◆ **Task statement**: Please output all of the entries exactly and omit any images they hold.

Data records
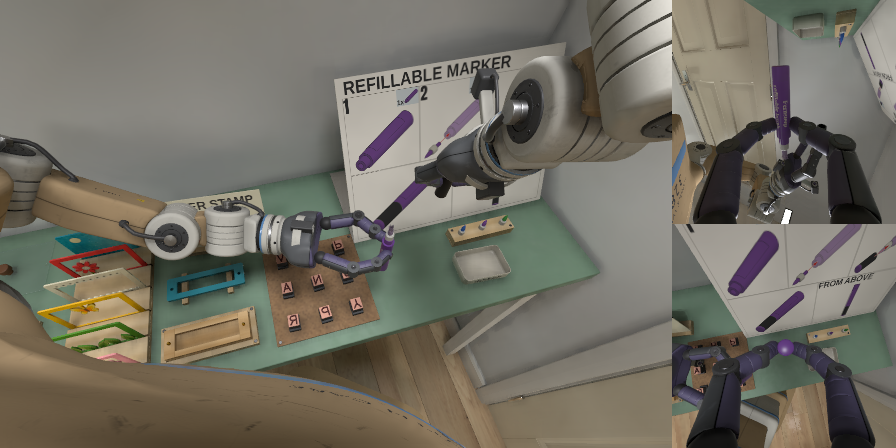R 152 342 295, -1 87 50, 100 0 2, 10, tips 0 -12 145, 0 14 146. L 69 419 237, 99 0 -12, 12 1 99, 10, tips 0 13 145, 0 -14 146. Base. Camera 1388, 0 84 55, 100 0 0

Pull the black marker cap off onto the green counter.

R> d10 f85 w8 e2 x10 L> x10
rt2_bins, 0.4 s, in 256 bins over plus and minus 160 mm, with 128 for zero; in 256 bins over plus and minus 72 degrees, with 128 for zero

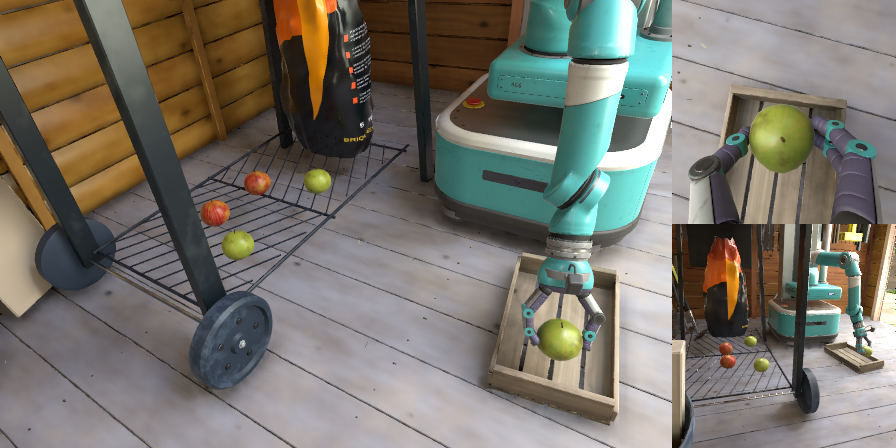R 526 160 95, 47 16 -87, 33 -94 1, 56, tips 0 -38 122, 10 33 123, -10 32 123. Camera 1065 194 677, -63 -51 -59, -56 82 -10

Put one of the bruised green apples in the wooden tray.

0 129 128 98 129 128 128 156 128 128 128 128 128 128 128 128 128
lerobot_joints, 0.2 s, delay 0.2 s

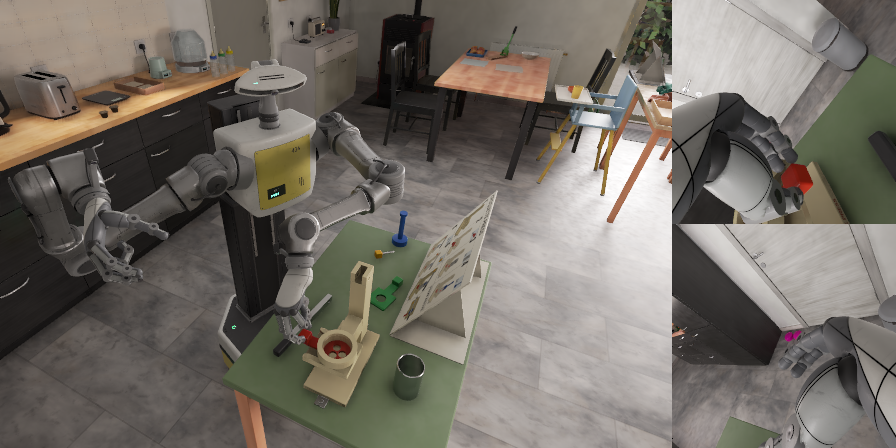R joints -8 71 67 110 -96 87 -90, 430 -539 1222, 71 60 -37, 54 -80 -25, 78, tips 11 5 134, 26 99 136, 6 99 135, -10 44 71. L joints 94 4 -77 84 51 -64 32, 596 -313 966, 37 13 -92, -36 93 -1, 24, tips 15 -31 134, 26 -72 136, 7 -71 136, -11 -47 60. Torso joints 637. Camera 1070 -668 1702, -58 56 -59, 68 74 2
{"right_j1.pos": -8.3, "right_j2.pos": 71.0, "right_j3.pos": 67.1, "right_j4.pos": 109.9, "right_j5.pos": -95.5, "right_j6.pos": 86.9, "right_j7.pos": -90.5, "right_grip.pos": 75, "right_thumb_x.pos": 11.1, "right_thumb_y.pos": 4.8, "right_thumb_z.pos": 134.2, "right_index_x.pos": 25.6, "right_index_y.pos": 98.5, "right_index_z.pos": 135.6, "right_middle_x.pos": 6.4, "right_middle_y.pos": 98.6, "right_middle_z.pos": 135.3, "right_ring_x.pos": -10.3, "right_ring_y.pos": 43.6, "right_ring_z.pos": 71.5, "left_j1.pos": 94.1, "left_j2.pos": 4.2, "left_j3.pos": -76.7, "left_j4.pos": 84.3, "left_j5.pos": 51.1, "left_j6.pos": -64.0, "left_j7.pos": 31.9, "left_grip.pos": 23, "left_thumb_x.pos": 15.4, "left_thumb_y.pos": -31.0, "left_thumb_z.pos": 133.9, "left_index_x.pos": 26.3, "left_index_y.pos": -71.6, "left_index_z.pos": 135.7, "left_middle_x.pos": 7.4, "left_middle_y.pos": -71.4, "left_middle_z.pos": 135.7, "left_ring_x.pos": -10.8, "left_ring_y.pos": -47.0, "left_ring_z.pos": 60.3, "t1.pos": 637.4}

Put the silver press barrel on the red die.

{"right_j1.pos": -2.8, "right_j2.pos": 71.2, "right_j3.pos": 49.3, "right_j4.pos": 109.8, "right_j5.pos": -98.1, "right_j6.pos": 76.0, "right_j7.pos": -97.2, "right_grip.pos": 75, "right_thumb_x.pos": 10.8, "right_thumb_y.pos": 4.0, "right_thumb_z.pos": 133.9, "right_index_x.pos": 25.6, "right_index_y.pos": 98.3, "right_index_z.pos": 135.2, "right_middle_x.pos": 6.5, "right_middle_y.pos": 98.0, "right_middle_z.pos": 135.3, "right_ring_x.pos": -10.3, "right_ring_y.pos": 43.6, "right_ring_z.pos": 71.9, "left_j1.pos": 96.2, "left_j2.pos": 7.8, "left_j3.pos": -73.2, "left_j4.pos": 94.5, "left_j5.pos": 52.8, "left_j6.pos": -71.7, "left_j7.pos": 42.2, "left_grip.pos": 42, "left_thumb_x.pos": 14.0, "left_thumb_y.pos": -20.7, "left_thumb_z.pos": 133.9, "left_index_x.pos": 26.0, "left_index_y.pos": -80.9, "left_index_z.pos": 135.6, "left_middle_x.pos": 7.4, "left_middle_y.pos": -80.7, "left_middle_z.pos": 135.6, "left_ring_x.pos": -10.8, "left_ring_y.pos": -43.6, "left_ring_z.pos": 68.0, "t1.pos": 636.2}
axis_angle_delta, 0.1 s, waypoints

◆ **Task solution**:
R 152 342 295, -1 87 50, 100 0 2, 10, tips 0 -12 145, 0 14 146. L 69 419 237, 99 0 -12, 12 1 99, 10, tips 0 13 145, 0 -14 146. Base. Camera 1388, 0 84 55, 100 0 0

Pull the black marker cap off onto the green counter.

R> d10 f85 w8 e2 x10 L> x10
rt2_bins, 0.4 s, in 256 bins over plus and minus 160 mm, with 128 for zero; in 256 bins over plus and minus 72 degrees, with 128 for zero

R 526 160 95, 47 16 -87, 33 -94 1, 56, tips 0 -38 122, 10 33 123, -10 32 123. Camera 1065 194 677, -63 -51 -59, -56 82 -10

Put one of the bruised green apples in the wooden tray.

0 129 128 98 129 128 128 156 128 128 128 128 128 128 128 128 128
lerobot_joints, 0.2 s, delay 0.2 s

R joints -8 71 67 110 -96 87 -90, 430 -539 1222, 71 60 -37, 54 -80 -25, 78, tips 11 5 134, 26 99 136, 6 99 135, -10 44 71. L joints 94 4 -77 84 51 -64 32, 596 -313 966, 37 13 -92, -36 93 -1, 24, tips 15 -31 134, 26 -72 136, 7 -71 136, -11 -47 60. Torso joints 637. Camera 1070 -668 1702, -58 56 -59, 68 74 2
{"right_j1.pos": -8.3, "right_j2.pos": 71.0, "right_j3.pos": 67.1, "right_j4.pos": 109.9, "right_j5.pos": -95.5, "right_j6.pos": 86.9, "right_j7.pos": -90.5, "right_grip.pos": 75, "right_thumb_x.pos": 11.1, "right_thumb_y.pos": 4.8, "right_thumb_z.pos": 134.2, "right_index_x.pos": 25.6, "right_index_y.pos": 98.5, "right_index_z.pos": 135.6, "right_middle_x.pos": 6.4, "right_middle_y.pos": 98.6, "right_middle_z.pos": 135.3, "right_ring_x.pos": -10.3, "right_ring_y.pos": 43.6, "right_ring_z.pos": 71.5, "left_j1.pos": 94.1, "left_j2.pos": 4.2, "left_j3.pos": -76.7, "left_j4.pos": 84.3, "left_j5.pos": 51.1, "left_j6.pos": -64.0, "left_j7.pos": 31.9, "left_grip.pos": 23, "left_thumb_x.pos": 15.4, "left_thumb_y.pos": -31.0, "left_thumb_z.pos": 133.9, "left_index_x.pos": 26.3, "left_index_y.pos": -71.6, "left_index_z.pos": 135.7, "left_middle_x.pos": 7.4, "left_middle_y.pos": -71.4, "left_middle_z.pos": 135.7, "left_ring_x.pos": -10.8, "left_ring_y.pos": -47.0, "left_ring_z.pos": 60.3, "t1.pos": 637.4}

Put the silver press barrel on the red die.

{"right_j1.pos": -2.8, "right_j2.pos": 71.2, "right_j3.pos": 49.3, "right_j4.pos": 109.8, "right_j5.pos": -98.1, "right_j6.pos": 76.0, "right_j7.pos": -97.2, "right_grip.pos": 75, "right_thumb_x.pos": 10.8, "right_thumb_y.pos": 4.0, "right_thumb_z.pos": 133.9, "right_index_x.pos": 25.6, "right_index_y.pos": 98.3, "right_index_z.pos": 135.2, "right_middle_x.pos": 6.5, "right_middle_y.pos": 98.0, "right_middle_z.pos": 135.3, "right_ring_x.pos": -10.3, "right_ring_y.pos": 43.6, "right_ring_z.pos": 71.9, "left_j1.pos": 96.2, "left_j2.pos": 7.8, "left_j3.pos": -73.2, "left_j4.pos": 94.5, "left_j5.pos": 52.8, "left_j6.pos": -71.7, "left_j7.pos": 42.2, "left_grip.pos": 42, "left_thumb_x.pos": 14.0, "left_thumb_y.pos": -20.7, "left_thumb_z.pos": 133.9, "left_index_x.pos": 26.0, "left_index_y.pos": -80.9, "left_index_z.pos": 135.6, "left_middle_x.pos": 7.4, "left_middle_y.pos": -80.7, "left_middle_z.pos": 135.6, "left_ring_x.pos": -10.8, "left_ring_y.pos": -43.6, "left_ring_z.pos": 68.0, "t1.pos": 636.2}
axis_angle_delta, 0.1 s, waypoints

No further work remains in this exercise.